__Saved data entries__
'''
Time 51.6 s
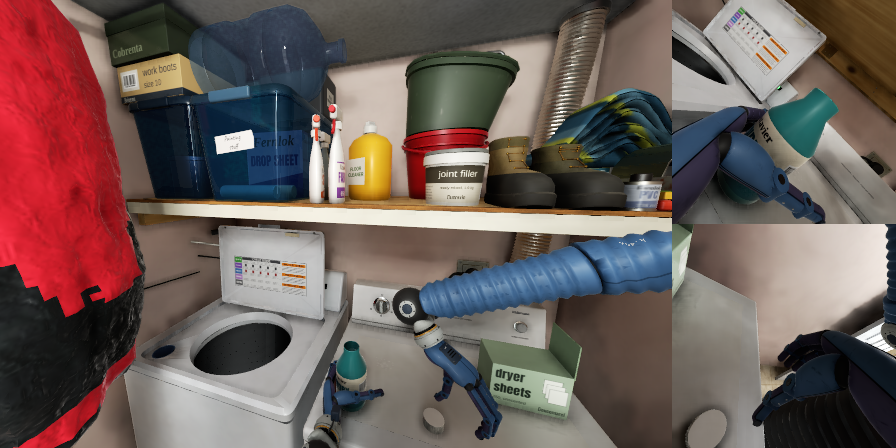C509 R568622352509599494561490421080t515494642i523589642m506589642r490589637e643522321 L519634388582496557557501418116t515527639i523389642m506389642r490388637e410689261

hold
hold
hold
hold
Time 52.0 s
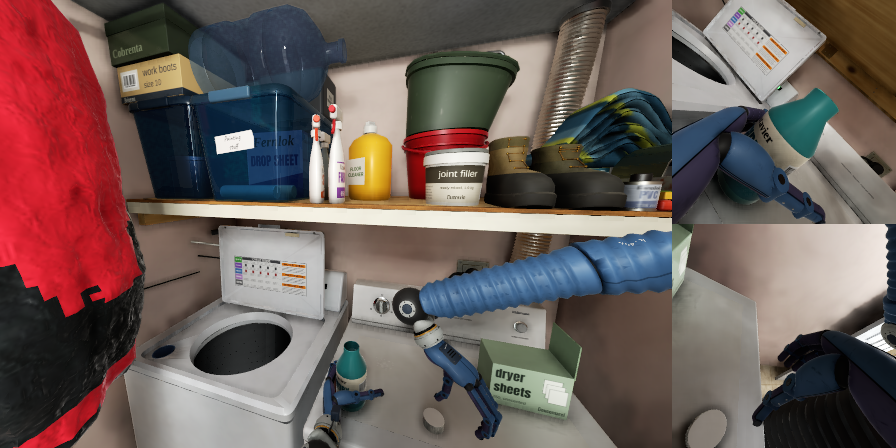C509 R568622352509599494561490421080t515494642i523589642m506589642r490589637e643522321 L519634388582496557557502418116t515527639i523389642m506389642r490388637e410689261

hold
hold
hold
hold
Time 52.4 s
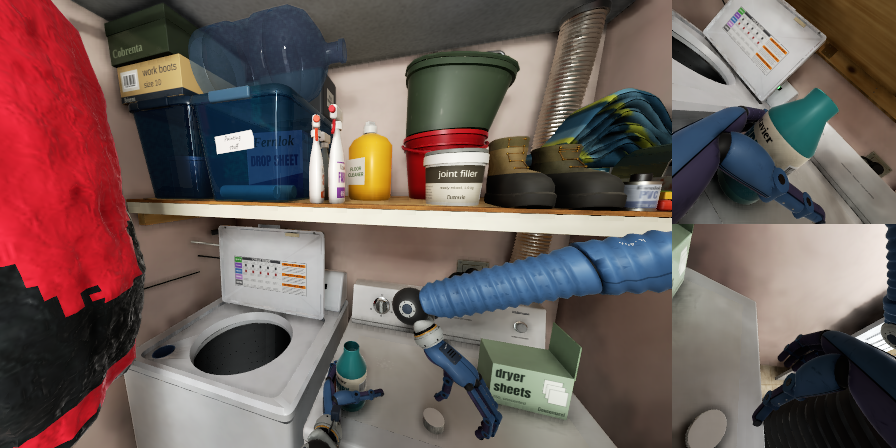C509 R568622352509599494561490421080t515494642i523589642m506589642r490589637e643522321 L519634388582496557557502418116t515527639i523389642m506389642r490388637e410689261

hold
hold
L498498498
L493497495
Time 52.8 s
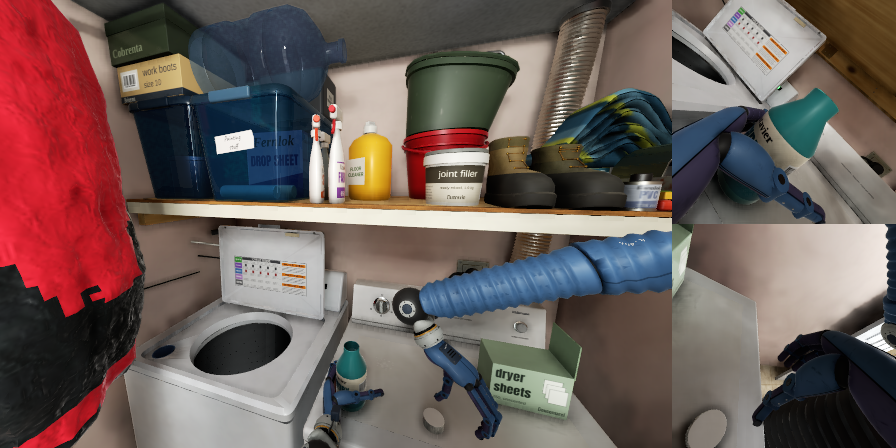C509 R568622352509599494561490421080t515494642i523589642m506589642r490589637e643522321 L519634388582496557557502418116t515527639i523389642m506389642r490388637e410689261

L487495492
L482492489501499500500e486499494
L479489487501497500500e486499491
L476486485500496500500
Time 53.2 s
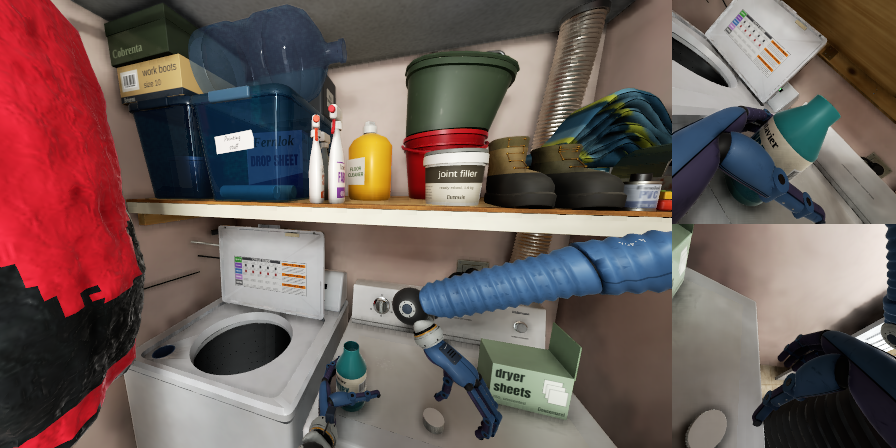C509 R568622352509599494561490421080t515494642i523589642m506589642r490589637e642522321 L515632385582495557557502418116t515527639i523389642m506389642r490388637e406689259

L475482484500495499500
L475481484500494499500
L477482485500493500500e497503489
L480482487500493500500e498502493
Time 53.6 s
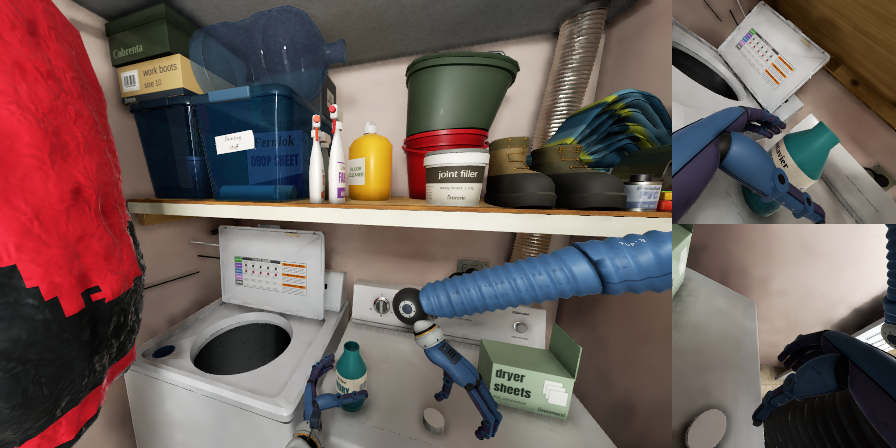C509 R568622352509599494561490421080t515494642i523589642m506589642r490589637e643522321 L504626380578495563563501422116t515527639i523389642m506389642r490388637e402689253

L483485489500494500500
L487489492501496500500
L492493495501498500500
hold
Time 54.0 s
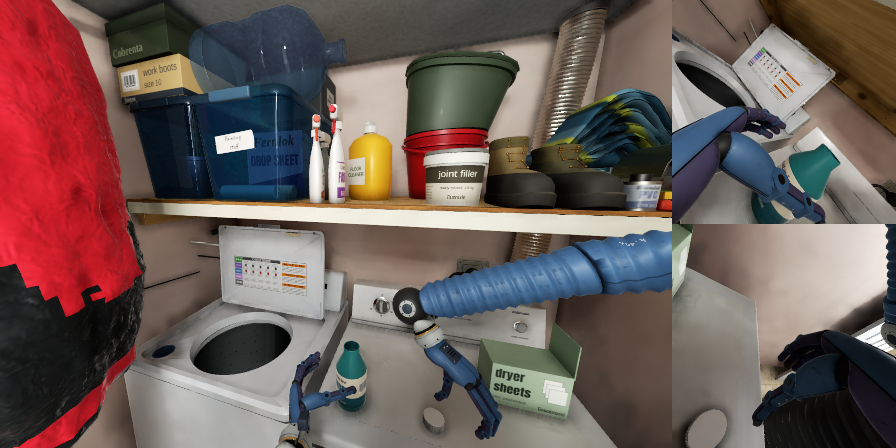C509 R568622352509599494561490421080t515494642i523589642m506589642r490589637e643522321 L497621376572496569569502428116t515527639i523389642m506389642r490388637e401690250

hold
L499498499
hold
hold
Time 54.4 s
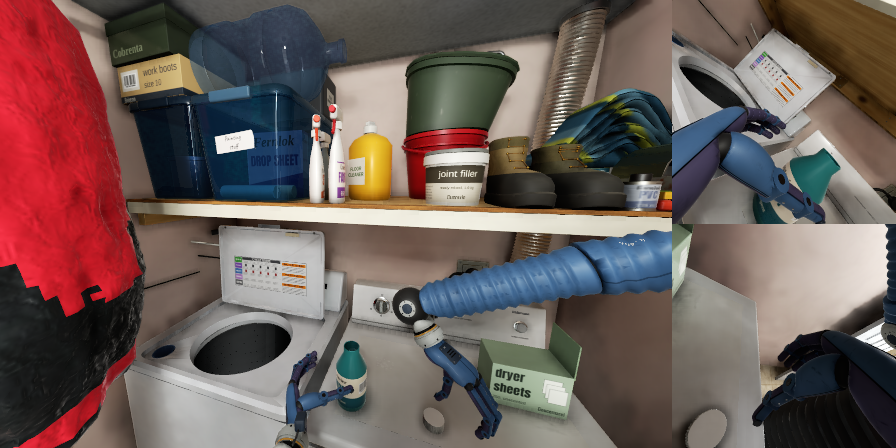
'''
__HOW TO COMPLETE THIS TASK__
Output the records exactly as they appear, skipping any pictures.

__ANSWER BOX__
Time 51.6 s
C509 R568622352509599494561490421080t515494642i523589642m506589642r490589637e643522321 L519634388582496557557501418116t515527639i523389642m506389642r490388637e410689261

hold
hold
hold
hold
Time 52.0 s
C509 R568622352509599494561490421080t515494642i523589642m506589642r490589637e643522321 L519634388582496557557502418116t515527639i523389642m506389642r490388637e410689261

hold
hold
hold
hold
Time 52.4 s
C509 R568622352509599494561490421080t515494642i523589642m506589642r490589637e643522321 L519634388582496557557502418116t515527639i523389642m506389642r490388637e410689261

hold
hold
L498498498
L493497495
Time 52.8 s
C509 R568622352509599494561490421080t515494642i523589642m506589642r490589637e643522321 L519634388582496557557502418116t515527639i523389642m506389642r490388637e410689261

L487495492
L482492489501499500500e486499494
L479489487501497500500e486499491
L476486485500496500500
Time 53.2 s
C509 R568622352509599494561490421080t515494642i523589642m506589642r490589637e642522321 L515632385582495557557502418116t515527639i523389642m506389642r490388637e406689259

L475482484500495499500
L475481484500494499500
L477482485500493500500e497503489
L480482487500493500500e498502493
Time 53.6 s
C509 R568622352509599494561490421080t515494642i523589642m506589642r490589637e643522321 L504626380578495563563501422116t515527639i523389642m506389642r490388637e402689253

L483485489500494500500
L487489492501496500500
L492493495501498500500
hold
Time 54.0 s
C509 R568622352509599494561490421080t515494642i523589642m506589642r490589637e643522321 L497621376572496569569502428116t515527639i523389642m506389642r490388637e401690250

hold
L499498499
hold
hold
Time 54.4 s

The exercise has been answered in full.